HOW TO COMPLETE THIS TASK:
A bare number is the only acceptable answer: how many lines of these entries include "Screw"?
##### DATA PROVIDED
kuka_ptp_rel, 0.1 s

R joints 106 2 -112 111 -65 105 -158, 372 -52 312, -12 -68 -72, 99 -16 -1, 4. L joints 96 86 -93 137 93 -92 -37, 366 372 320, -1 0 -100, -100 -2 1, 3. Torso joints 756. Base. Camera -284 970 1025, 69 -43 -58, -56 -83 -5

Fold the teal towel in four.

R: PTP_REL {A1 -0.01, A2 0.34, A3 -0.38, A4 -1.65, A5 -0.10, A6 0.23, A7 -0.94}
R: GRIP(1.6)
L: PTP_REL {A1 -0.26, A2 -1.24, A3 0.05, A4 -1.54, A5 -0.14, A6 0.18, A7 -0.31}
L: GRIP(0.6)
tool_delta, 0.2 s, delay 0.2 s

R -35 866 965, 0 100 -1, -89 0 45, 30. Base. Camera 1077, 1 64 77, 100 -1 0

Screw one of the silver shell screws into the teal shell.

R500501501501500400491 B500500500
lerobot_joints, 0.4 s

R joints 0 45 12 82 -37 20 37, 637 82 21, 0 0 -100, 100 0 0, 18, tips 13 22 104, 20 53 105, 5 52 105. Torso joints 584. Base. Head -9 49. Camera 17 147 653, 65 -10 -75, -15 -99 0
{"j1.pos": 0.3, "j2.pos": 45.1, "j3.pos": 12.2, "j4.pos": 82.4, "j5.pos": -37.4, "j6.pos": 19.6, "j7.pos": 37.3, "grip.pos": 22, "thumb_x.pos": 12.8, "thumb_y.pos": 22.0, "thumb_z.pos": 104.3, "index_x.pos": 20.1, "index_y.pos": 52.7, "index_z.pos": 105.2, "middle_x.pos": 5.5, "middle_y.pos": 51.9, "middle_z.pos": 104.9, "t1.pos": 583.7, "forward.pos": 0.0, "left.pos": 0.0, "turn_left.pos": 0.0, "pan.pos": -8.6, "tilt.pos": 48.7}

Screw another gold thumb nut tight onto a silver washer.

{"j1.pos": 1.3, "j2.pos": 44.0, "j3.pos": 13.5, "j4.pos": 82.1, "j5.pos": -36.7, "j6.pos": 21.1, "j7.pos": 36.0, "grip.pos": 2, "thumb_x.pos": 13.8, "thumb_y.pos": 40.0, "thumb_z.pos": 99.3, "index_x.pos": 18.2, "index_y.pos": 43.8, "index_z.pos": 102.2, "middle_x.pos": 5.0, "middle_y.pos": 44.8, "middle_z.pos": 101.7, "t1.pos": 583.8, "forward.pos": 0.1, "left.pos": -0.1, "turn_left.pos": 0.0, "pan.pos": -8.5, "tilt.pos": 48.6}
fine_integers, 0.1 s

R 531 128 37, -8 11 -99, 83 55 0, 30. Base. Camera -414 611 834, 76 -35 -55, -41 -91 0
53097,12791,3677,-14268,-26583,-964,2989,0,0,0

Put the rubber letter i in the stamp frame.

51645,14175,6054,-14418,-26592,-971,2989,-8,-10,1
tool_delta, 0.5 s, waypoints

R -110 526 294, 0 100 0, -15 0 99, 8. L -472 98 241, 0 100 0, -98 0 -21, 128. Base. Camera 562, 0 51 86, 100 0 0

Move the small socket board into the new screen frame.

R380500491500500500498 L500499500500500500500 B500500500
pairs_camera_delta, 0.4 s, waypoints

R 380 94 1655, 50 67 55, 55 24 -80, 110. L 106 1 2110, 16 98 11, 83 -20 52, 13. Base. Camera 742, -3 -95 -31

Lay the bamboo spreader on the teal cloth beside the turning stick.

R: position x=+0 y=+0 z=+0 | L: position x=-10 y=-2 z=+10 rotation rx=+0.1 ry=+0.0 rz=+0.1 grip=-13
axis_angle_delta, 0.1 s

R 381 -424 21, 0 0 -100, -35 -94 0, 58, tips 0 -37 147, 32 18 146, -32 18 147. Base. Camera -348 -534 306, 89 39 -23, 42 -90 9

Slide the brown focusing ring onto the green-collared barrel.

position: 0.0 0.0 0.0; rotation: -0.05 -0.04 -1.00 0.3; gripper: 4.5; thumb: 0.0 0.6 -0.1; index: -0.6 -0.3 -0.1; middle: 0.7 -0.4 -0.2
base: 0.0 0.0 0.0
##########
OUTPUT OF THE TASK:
2